3.4 Server Hardware as Cattle
Server hardware and software in a datacenter is another situation where we have pets and cattle. At some companies each machine in the datacenter is specified to meet the exact needs of the applications it will run. It has the right amount of RAM and disk, and possibly even additional external storage peripherals or other hardware. Each machine may run a different operating system or OS release. This ensures that each application is maximally optimized to the best of the system administration team’s ability.
However, these local optimizations cause inefficiencies at the macro scale. Each machine requires special maintenance procedures. Each operating system in use, and possibly each version of each operating system, requires individual attention. A security patch that must be tested on ten OS versions is a lot more work than one that has to be tested on only one or two versions. This kind of cost eventually outweighs the optimizations one can do for individual applications.
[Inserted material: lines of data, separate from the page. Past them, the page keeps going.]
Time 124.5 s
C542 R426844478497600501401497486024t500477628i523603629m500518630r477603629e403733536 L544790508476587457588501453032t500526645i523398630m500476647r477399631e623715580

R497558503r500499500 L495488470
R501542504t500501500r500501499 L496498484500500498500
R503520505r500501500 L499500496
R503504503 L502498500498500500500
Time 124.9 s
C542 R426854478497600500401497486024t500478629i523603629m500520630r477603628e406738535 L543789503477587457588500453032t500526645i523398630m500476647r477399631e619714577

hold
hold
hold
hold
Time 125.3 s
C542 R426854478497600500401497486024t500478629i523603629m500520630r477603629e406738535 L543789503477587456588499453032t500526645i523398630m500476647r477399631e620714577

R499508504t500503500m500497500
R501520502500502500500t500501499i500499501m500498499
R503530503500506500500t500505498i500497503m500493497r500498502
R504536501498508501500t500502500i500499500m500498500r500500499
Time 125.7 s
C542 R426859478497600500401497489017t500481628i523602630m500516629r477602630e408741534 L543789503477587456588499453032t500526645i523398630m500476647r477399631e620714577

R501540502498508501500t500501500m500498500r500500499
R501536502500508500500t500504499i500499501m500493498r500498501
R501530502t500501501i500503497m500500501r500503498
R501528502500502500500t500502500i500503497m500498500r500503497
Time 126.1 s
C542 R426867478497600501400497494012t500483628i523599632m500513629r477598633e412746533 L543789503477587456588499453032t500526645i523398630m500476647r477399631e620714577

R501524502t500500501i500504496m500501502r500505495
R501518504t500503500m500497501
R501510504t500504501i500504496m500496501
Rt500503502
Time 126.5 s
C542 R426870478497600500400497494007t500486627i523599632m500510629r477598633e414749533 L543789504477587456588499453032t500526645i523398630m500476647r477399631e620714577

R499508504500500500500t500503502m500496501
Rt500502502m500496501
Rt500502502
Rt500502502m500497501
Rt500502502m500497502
As a result, in large companies it often takes six months or more to deploy a new server in a datacenter. A consultant working at a U.S. bank said it takes 18 months from the initial request to having a working server in their datacenter. If you aren’t sure why banks have such lousy interest rates and service, imagine if a phone app you wanted didn’t start to run until a year after you bought it.
Contrast this to an environment that has a cattle strategy for its datacenter. Some companies standardize on two or three hardware variations and one or two OS releases. You might not receive the exact hardware you want, but you receive it quickly. Perfect is the enemy of good: Would you rather be up and running this week with hardware that is good enough, or wait a year and have the exact hardware you dreamed of, which is now obsolete?
Not every environment can standardize down to one machine type, but we can provide a few standard configurations (small, medium, and large) and guide people to them. We can minimize the number of vendors, so that there is one firmware upgrade process, one repair workflow, and so on.
Offering fixed sizes of virtual machines (VMs) results in less isolated or stranded capacity. For example, we can make the default VM size such that eight fit on a physical machine with no waste. We can offer larger sizes that are multiples of the default size. This means we are never left with a physical machine that has unused capacity that is too small for a new machine. It also makes it easier to plan future capacity and reorganize placement of existing VMs within a cluster.
By offering standardized sizes we enable an environment where we no longer look at machines individually, but rather treat them as scaling units to be used when sizing our deployments. This is a better fit for how distributed computing applications are designed and how most applications will be built in the future.
We can also standardize at the software level. Each machine is delivered to the user with a standard OS installation and configuration. The defaults embody the best practices we wish all users would follow. Modifications made after that are the application administrator’s responsibility. We’ll discuss better ways to handle this responsibility in the next chapter.